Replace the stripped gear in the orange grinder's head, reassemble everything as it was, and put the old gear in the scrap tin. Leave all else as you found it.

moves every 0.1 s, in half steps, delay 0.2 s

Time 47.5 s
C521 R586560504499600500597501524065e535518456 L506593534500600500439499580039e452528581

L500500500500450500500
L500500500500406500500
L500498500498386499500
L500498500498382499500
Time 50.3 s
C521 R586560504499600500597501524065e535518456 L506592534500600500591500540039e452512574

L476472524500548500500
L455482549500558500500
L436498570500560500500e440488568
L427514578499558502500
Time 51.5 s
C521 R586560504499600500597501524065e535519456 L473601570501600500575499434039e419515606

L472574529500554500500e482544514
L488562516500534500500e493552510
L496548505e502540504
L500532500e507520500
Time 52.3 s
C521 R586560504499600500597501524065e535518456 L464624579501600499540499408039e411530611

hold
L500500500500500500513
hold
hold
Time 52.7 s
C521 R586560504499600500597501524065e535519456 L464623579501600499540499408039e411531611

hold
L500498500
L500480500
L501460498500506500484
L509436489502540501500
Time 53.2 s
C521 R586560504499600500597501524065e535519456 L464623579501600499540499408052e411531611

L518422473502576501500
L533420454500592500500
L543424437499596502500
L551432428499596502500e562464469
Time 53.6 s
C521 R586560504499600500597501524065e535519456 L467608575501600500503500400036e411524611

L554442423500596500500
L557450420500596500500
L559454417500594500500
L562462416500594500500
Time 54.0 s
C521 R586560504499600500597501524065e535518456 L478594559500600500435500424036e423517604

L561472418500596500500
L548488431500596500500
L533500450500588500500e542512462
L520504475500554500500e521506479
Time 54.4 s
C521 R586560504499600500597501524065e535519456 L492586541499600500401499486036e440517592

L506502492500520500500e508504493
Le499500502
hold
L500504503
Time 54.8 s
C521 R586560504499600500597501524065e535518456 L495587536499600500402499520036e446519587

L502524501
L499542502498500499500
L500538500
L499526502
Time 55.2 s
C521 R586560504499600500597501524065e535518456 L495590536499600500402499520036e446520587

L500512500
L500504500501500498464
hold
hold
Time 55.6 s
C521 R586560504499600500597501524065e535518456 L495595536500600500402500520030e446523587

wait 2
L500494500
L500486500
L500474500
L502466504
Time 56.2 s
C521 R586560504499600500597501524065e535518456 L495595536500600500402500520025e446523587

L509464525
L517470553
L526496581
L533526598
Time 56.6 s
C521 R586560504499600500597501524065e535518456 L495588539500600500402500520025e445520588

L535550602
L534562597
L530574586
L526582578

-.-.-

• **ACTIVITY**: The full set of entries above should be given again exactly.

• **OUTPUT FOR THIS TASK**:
Replace the stripped gear in the orange grinder's head, reassemble everything as it was, and put the old gear in the scrap tin. Leave all else as you found it.

moves every 0.1 s, in half steps, delay 0.2 s

Time 47.5 s
C521 R586560504499600500597501524065e535518456 L506593534500600500439499580039e452528581

L500500500500450500500
L500500500500406500500
L500498500498386499500
L500498500498382499500
Time 50.3 s
C521 R586560504499600500597501524065e535518456 L506592534500600500591500540039e452512574

L476472524500548500500
L455482549500558500500
L436498570500560500500e440488568
L427514578499558502500
Time 51.5 s
C521 R586560504499600500597501524065e535519456 L473601570501600500575499434039e419515606

L472574529500554500500e482544514
L488562516500534500500e493552510
L496548505e502540504
L500532500e507520500
Time 52.3 s
C521 R586560504499600500597501524065e535518456 L464624579501600499540499408039e411530611

hold
L500500500500500500513
hold
hold
Time 52.7 s
C521 R586560504499600500597501524065e535519456 L464623579501600499540499408039e411531611

hold
L500498500
L500480500
L501460498500506500484
L509436489502540501500
Time 53.2 s
C521 R586560504499600500597501524065e535519456 L464623579501600499540499408052e411531611

L518422473502576501500
L533420454500592500500
L543424437499596502500
L551432428499596502500e562464469
Time 53.6 s
C521 R586560504499600500597501524065e535519456 L467608575501600500503500400036e411524611

L554442423500596500500
L557450420500596500500
L559454417500594500500
L562462416500594500500
Time 54.0 s
C521 R586560504499600500597501524065e535518456 L478594559500600500435500424036e423517604

L561472418500596500500
L548488431500596500500
L533500450500588500500e542512462
L520504475500554500500e521506479
Time 54.4 s
C521 R586560504499600500597501524065e535519456 L492586541499600500401499486036e440517592

L506502492500520500500e508504493
Le499500502
hold
L500504503
Time 54.8 s
C521 R586560504499600500597501524065e535518456 L495587536499600500402499520036e446519587

L502524501
L499542502498500499500
L500538500
L499526502
Time 55.2 s
C521 R586560504499600500597501524065e535518456 L495590536499600500402499520036e446520587

L500512500
L500504500501500498464
hold
hold
Time 55.6 s
C521 R586560504499600500597501524065e535518456 L495595536500600500402500520030e446523587

wait 2
L500494500
L500486500
L500474500
L502466504
Time 56.2 s
C521 R586560504499600500597501524065e535518456 L495595536500600500402500520025e446523587

L509464525
L517470553
L526496581
L533526598
Time 56.6 s
C521 R586560504499600500597501524065e535518456 L495588539500600500402500520025e445520588

L535550602
L534562597
L530574586
L526582578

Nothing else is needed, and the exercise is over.